Keines dieser Bilder stellte sich als richtig heraus. Die Oberfläche sei glatt genug, um den Moment der Überfahrt spürbar zu machen, sagte Kasper. Aber während der engen Annäherung der Raumsonde an die Sonne im April überquerte sie die Grenze dreimal. Das erste Bad dauerte etwa fünf Stunden, das letzte nur eine halbe Stunde.

„Die Oberfläche hat eindeutig eine gewisse Struktur und Krümmung“, sagte Kasper.

Diese Struktur könnte alles beeinflussen, von der Art und Weise, wie Sonneneruptionen die Sonne verlassen, bis hin zu der Art und Weise, wie der Sonnenwind weiter von der Sonne entfernt mit sich selbst interagiert, sagt DeForest. „Das hat Konsequenzen, die wir noch nicht kennen, die aber wahrscheinlich tiefgreifend sein werden“, sagt er. „Das ist sehr spannend.

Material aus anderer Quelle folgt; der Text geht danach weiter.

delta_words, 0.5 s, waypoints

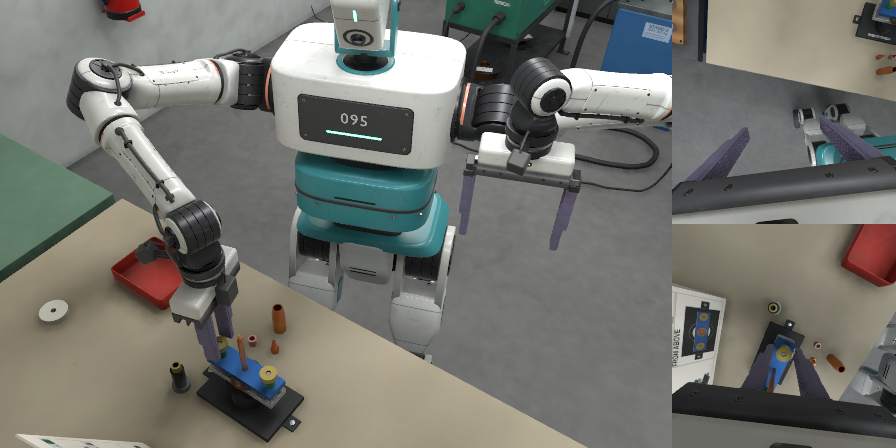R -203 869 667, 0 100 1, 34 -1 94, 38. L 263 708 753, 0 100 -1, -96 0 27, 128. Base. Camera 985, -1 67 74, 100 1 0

Es ist Terra Incognita.“

Parker umkreist immer noch die Sonne und plant, in den nächsten Jahren mehrere weitere Annäherungsversuche durchzuführen, um schließlich bis auf 6 Millionen Kilometer an die Sonnenoberfläche heranzukommen. Das sollte Parker immer wieder in die Sonnenkorona bringen, sagte der Sonnenphysiker Nour Raouafi vom Johns Hopkins Applied Physics Laboratory in Laurel, Maryland, in der Pressekonferenz. Die Raumsonde hat möglicherweise im August eine weitere Reise an der kritischen Oberfläche von Alfvén hinter sich gebracht und wird im Januar eine weitere Gelegenheit haben.

„Wir gehen davon aus, dass wir diese Grenze weiterhin überschreiten, wenn wir der Sonne immer näher kommen“, sagte Raouafi. Aber die Grenze ist möglicherweise nicht jedes Mal an der gleichen Stelle. Wenn sich die Aktivität der Sonne ändert, wird erwartet, dass das Niveau der kritischen Oberfläche von Alfvén steigt und fällt, als ob die Korona ein- und ausatmet, sagte er.

Auch das wollen Wissenschaftler zum ersten Mal beobachten.